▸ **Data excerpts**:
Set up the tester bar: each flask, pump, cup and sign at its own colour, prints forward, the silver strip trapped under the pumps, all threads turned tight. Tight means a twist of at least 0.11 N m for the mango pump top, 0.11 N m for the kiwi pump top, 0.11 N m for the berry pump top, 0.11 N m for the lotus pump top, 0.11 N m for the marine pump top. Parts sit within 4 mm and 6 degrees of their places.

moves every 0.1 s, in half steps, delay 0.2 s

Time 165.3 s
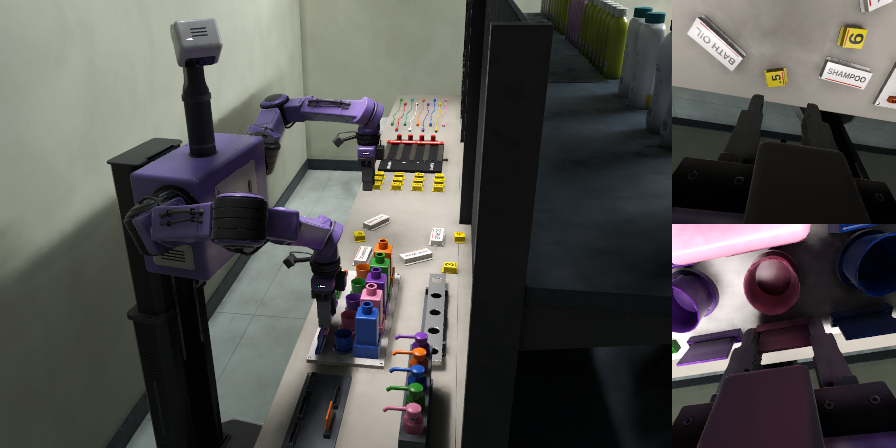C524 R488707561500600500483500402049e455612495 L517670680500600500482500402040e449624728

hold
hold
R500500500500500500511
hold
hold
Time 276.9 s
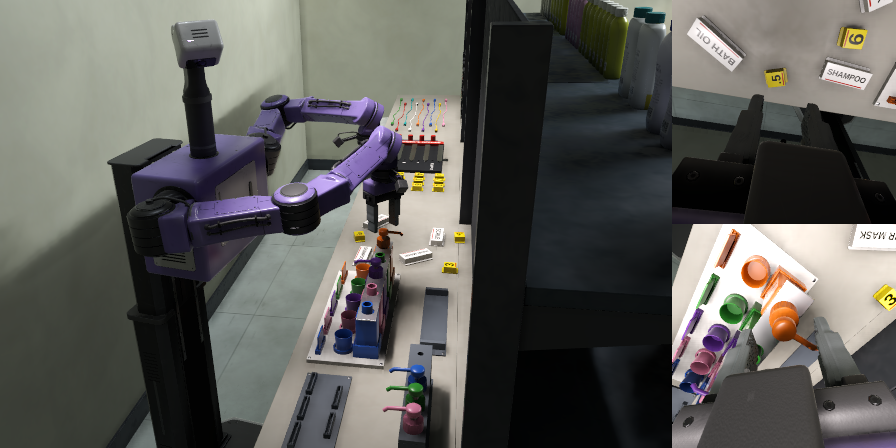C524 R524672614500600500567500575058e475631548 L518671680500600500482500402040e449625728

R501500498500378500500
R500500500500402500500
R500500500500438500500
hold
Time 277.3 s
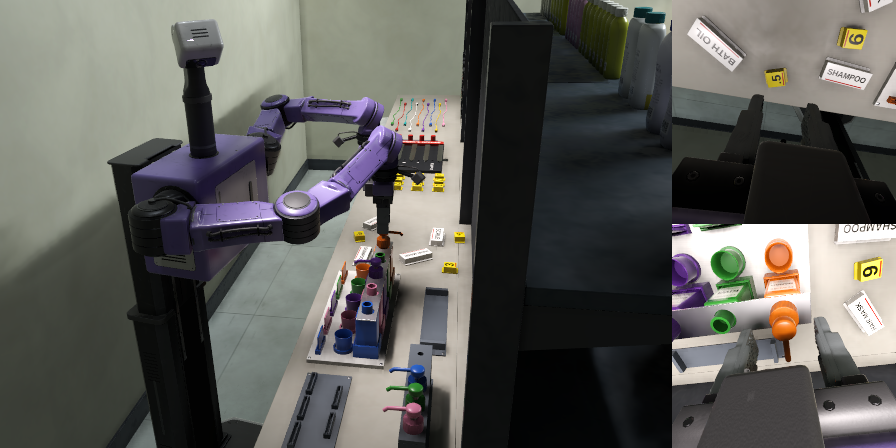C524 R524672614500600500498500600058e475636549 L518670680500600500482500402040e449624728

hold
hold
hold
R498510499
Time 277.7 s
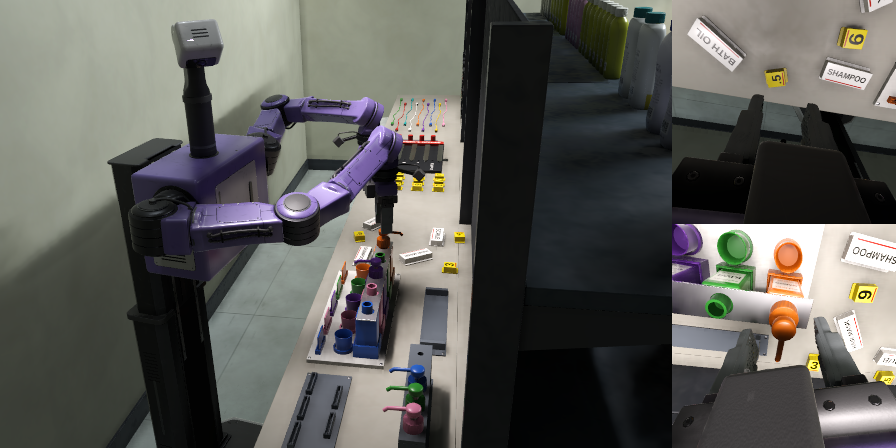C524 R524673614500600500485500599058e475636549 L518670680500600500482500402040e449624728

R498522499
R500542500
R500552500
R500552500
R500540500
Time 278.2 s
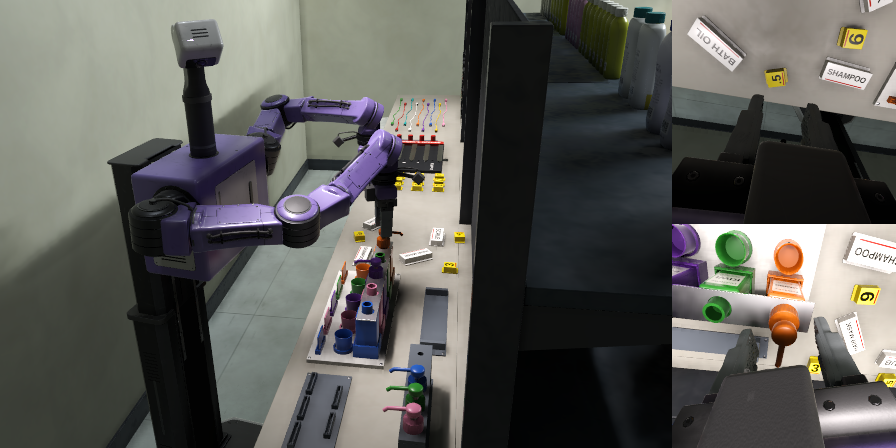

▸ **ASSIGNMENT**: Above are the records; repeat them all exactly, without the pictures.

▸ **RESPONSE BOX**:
Set up the tester bar: each flask, pump, cup and sign at its own colour, prints forward, the silver strip trapped under the pumps, all threads turned tight. Tight means a twist of at least 0.11 N m for the mango pump top, 0.11 N m for the kiwi pump top, 0.11 N m for the berry pump top, 0.11 N m for the lotus pump top, 0.11 N m for the marine pump top. Parts sit within 4 mm and 6 degrees of their places.

moves every 0.1 s, in half steps, delay 0.2 s

Time 165.3 s
C524 R488707561500600500483500402049e455612495 L517670680500600500482500402040e449624728

hold
hold
R500500500500500500511
hold
hold
Time 276.9 s
C524 R524672614500600500567500575058e475631548 L518671680500600500482500402040e449625728

R501500498500378500500
R500500500500402500500
R500500500500438500500
hold
Time 277.3 s
C524 R524672614500600500498500600058e475636549 L518670680500600500482500402040e449624728

hold
hold
hold
R498510499
Time 277.7 s
C524 R524673614500600500485500599058e475636549 L518670680500600500482500402040e449624728

R498522499
R500542500
R500552500
R500552500
R500540500
Time 278.2 s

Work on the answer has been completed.